Patat A, Gram L F, Dubruc C, Brohier S, Cabanis M J, Rosenzweig P
Synthelabo Recherche--Clinical Research Department, Bagneux, France.
Int Clin Psychopharmacol. 1994 Summer;9(2):101-8. doi: 10.1097/00004850-199400920-00006.

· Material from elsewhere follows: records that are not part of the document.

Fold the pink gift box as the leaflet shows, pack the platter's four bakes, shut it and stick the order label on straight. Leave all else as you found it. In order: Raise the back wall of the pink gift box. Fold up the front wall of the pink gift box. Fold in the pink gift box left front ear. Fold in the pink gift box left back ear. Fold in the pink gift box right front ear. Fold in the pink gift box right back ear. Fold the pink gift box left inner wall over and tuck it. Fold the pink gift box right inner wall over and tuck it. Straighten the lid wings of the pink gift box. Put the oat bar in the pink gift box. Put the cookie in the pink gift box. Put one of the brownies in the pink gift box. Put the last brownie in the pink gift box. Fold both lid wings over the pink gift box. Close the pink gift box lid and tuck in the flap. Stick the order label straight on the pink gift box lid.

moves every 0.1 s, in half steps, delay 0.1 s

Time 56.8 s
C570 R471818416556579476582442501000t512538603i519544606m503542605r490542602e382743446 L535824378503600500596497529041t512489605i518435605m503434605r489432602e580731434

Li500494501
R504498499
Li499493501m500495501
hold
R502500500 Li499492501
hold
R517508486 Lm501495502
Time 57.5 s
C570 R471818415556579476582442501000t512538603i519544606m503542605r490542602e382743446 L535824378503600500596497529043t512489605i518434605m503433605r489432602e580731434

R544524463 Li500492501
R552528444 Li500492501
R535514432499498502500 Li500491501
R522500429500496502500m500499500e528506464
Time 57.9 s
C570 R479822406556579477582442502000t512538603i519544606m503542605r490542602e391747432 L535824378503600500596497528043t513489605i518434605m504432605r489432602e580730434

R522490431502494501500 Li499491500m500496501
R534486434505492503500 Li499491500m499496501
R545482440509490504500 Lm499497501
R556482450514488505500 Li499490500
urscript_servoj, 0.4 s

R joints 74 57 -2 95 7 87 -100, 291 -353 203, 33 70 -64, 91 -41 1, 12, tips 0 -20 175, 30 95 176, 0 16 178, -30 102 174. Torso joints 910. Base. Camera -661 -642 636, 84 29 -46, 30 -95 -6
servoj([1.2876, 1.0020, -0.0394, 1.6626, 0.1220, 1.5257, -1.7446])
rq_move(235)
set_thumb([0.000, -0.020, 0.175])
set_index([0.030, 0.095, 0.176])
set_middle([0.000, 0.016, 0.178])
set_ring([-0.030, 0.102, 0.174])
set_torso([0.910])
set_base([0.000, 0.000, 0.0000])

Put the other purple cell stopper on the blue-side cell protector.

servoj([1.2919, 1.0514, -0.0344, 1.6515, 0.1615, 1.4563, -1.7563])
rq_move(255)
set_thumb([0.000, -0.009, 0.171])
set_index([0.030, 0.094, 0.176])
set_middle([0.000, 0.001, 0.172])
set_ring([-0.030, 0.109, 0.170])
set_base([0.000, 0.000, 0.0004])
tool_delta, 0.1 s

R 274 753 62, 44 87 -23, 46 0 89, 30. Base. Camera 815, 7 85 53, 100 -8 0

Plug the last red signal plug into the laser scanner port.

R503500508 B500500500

The effects of a single 10 mg dose of the new H1 antihistamine mizolastine on psychomotor performance and memory in the elderly were assessed in a double-blind, cross-over, placebo-controlled study in 15 elderly female volunteers aged 66-77 years, using clemastine 2 mg as a positive control. Objective (critical flicker fusion, choice reaction time, digit symbol substitution, immediate and delayed free recall) and subjective (linear analogue rating scales) assessments were done on each test day before the dose, then 4 and 8 h post-dose. Plasma samples were also collected. A single oral dose of mizolastine within the range of recommended daily therapeutic dosages (10 mg) failed to induce subjective drowsiness and produced no detrimental effects on psychomotor performance or on short-term and long-term memory in the elderly subjects. In contrast, 2 mg clemastine induced significant impairments (decrease in critical flicker fusion, increase in recognition reaction time) in comparison with placebo and mizolastine, although it did not impair memory. The pharmacokinetic profile of mizolastine in the elderly study subjects was similar to that observed in healthy young volunteers. Therefore, it can be concluded that mizolastine 10 mg could be used safely in elderly out-patients as it preserves functions involved in activities of daily living.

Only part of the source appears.